Thursday, 9 October 2008

fuzzziness

I've been using topic maps in my day job, so I decided to try out http://www.fuzzzy.com/, a social bookmark engine that uses an underlying topic map engine.
I tried to approach fuzzzy with an open mind, but the increasingly stumbling on really annoying (mis-)features.
  1. This is the first bookmark engine I've ever used hat doesn't let users migrate their bookmarks with them. This is perhaps the biggest single feature fuzzzy could add to attract new users, since it seems that most people who're likely to use a bookmark engine have already played with another one long enough to have dozens or hundreds of bookmarks they'd like to bring with them. I know this is non-ideal from the point of view of the social bookmark engine they're migrating too, since it makes it hard to do things completely differently, but users have baggage.
  2. While it'd possible to vote up or vote down just about everything (bookmarks, tags, bookmark-tags, users, etc), very little is actually done with these votes. If I've viewed a bookmark once and voted it down, why is it added to my "most used Bookmarks"? Surely if I've indicated I don't like it the bookmark should be hidden from me, not advertised to me.
  3. For all the topic map goodness on the site, there is no obvious way to link from the fuzzzy topic map to other topic maps.
  4. There doesn't seem to be much in the way of interfacing with other semantic web standards (i.e. RDF).
  5. The help isn't. Admittedly this may be partly because many of the key participants have English as a second language.
  6. There's a spam problem. But then everywhere has a spam problem.
  7. It's not obvious that I can export my bookmarks out of fuzzzy in a form that any other bookmark engine understands.
These (mis-)features are a pity, because at NZETC we use topic maps for authority (in the librarianship sense), and it would be great to have a compatible third party that could be used for non-authoritative stuff and which would just work seamlessly.

Sunday, 5 October 2008

Place name inconsistencies

I've been looking at the "Dataset of New Zealand Geographic Place Names" from LINZ. This appears to be as close as New Zealand comes to an Official list of place names. I've been looking because it would be great to use as an authority in the NZETC.

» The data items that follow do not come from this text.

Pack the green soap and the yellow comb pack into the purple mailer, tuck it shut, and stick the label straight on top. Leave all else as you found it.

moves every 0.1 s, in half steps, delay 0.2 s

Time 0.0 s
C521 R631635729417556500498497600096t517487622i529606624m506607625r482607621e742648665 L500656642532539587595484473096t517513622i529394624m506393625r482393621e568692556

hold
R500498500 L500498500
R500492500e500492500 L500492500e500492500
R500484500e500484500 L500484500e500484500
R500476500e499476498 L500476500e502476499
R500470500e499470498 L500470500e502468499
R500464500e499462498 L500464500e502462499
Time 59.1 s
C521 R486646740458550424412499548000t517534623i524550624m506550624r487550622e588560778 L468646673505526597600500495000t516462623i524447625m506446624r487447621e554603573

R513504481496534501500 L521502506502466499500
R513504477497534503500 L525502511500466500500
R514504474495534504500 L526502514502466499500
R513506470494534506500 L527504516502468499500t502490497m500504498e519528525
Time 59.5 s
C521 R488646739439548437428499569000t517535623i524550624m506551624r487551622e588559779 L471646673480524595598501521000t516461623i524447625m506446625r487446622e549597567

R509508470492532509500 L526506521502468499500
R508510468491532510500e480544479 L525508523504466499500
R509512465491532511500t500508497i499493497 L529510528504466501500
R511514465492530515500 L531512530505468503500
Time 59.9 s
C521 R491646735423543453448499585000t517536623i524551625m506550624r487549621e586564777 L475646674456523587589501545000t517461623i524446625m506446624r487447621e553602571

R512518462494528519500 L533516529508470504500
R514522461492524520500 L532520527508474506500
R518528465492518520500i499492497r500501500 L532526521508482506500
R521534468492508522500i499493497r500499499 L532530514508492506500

Coming to the data I was aware of a number of issues:
  1. Unlike most geographical data users, I'm primarily interested in the names rather than the relative positions
  2. New Zealand is currently going through an extended period of renaming of geographic features to their original Māori names
  3. The names in the dataset are primarily map labels and are subject to cartographic licence
What I didn't expect was the insanity in the names. I know that there are some good historical reasons for this insanity, but that doesn't make it any less insane.
  1. Names can differ only by punctuation. There is a "No. 1 Creek" and a "No 1 Creek".
  2. Names can differ only by presentation. There is a "Crook Burn or 8 Mile Creek", an "Eight Mile Creek or Boundary Creek" and an "Eight Mile Creek" (each in a different province).
  3. There is no consistent presentation of alternative names. There is "Saddle (Mangaawai) Bivouac", "Te Towaka Bay (Burnside Bay)", "Queen Charlotte Sound (Totaranui)", "Manawatawhi/Three Kings Islands", "Mount Hauruia/Bald Rock", "Crook Burn or 8 Mile Creek" and "Omere, Janus or Toby Rock"
  4. There is no machine-readable source of the Māori place names with macrons, and the human readable version has contains subtle difference to the machine-readable database (which contains no non-ASCII characters). For example "Franz Josef Glacier/Kā Roimata o Hine Hukatere (Glacier)" and "Franz Josef Glacier/Ka Roimata o Hine Hukatere" differ by more than the macrons. There appears to be no information on which are authoritative.
Right now I'm find finding this rather frustrating.